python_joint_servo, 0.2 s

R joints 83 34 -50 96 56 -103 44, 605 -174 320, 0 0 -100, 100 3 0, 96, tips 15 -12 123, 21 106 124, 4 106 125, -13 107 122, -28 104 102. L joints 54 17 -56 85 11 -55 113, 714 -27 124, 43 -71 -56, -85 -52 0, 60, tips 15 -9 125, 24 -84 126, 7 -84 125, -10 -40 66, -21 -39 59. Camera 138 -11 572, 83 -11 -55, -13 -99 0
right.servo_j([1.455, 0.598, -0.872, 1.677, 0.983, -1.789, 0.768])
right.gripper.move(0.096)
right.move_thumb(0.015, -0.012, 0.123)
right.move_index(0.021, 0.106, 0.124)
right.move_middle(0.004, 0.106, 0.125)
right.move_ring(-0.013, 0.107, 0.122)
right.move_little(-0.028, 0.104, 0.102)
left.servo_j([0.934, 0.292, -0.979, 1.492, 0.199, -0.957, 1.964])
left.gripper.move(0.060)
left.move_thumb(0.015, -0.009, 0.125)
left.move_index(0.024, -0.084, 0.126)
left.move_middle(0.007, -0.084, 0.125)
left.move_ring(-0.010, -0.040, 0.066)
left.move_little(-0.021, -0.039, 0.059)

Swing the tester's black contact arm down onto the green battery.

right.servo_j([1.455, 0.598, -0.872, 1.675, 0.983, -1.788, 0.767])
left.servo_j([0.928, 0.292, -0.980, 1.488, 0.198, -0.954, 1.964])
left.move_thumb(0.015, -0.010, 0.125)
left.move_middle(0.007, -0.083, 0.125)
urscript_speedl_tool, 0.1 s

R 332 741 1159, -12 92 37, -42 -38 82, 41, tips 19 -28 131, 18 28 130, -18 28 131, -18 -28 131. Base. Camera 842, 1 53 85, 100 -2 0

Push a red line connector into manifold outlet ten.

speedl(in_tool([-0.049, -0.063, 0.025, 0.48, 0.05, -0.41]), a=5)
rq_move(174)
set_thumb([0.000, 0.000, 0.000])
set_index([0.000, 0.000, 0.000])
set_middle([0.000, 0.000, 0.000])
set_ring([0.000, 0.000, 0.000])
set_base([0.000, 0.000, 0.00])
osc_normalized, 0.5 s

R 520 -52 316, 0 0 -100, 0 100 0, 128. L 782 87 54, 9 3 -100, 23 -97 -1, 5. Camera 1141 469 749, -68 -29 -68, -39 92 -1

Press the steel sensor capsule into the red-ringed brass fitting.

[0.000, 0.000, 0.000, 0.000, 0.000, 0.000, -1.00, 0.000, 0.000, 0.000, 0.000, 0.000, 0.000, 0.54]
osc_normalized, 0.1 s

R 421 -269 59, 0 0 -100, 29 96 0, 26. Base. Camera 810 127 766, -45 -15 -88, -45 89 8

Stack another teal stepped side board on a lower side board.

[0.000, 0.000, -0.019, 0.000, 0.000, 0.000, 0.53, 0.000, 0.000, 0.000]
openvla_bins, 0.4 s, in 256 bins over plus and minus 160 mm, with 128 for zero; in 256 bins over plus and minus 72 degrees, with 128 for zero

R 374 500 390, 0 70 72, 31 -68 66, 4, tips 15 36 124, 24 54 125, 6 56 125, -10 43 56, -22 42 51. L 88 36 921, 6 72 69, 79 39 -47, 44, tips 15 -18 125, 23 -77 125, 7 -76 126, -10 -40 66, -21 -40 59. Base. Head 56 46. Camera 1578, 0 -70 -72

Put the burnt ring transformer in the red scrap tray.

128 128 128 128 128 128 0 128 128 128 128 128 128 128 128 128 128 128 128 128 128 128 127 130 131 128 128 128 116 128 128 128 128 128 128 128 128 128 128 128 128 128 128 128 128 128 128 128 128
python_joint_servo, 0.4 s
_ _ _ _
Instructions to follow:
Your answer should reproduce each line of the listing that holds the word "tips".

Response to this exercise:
R joints 83 34 -50 96 56 -103 44, 605 -174 320, 0 0 -100, 100 3 0, 96, tips 15 -12 123, 21 106 124, 4 106 125, -13 107 122, -28 104 102. L joints 54 17 -56 85 11 -55 113, 714 -27 124, 43 -71 -56, -85 -52 0, 60, tips 15 -9 125, 24 -84 126, 7 -84 125, -10 -40 66, -21 -39 59. Camera 138 -11 572, 83 -11 -55, -13 -99 0
R 332 741 1159, -12 92 37, -42 -38 82, 41, tips 19 -28 131, 18 28 130, -18 28 131, -18 -28 131. Base. Camera 842, 1 53 85, 100 -2 0
R 374 500 390, 0 70 72, 31 -68 66, 4, tips 15 36 124, 24 54 125, 6 56 125, -10 43 56, -22 42 51. L 88 36 921, 6 72 69, 79 39 -47, 44, tips 15 -18 125, 23 -77 125, 7 -76 126, -10 -40 66, -21 -40 59. Base. Head 56 46. Camera 1578, 0 -70 -72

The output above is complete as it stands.